Beta-glucuronidase activity is present in the microscopic epididymis of the Tfm/Y mouse

The sex-linked recessive gene Tfm in the mouse produces a condition of testicular feminization (androgen insensitivity syndrome, AIS) in hemizygotes, comparable to the condition of the same name in humans. The murine mutant was originally believed to have no derivatives of the mesonephric duct system (MDS), and this absence was ascribed to dependence of these derivatives on androgens for survival. However, microscopical epididymides, retia testes, and vasa deferentia were identified in these animals in our laboratory. These micro-organs may play a role in meiosis induction in Tfm/Y animals.

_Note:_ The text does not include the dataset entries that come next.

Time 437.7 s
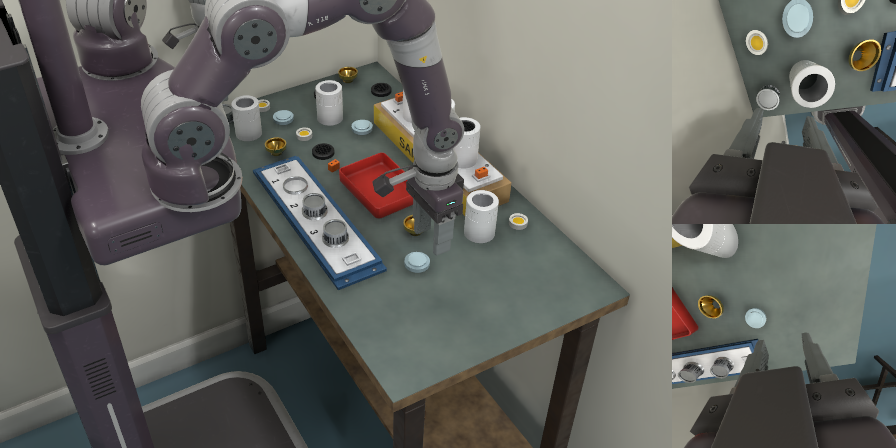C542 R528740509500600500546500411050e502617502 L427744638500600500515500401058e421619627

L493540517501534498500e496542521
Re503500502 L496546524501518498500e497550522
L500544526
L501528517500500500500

The present study was designed to determine whether survival of these organs is due to retention of an ability to respond to androgens, or whether they are unique amongst MDS derivatives in being independent of androgens. Previous studies in our laboratory demonstrated that the enzyme beta-glucuronidase (beta G) is androgen sensitive in the epididymis of the normal mouse. In the present investigation we used this enzyme as a marker to study androgen sensitivity in the microscopical epididymides of Tfm/Y hemizygotes and in the epididymides of control +/Y litter-mate brothers. Both mutant and control animals were studied with and without exogenous androgen stimulation. Tfm/Y hemizygotes demonstrated low levels of diffuse, cytoplasmic beta G activity that appears to be unresponsive to exogenous androgen stimulation. In light of our previous studies, this distribution of beta G reaction products suggests some degree of androgen sensitivity. The survival of these micro-organs and their partial androgen sensitivity may be related to the role of the MDS in inducing meiosis.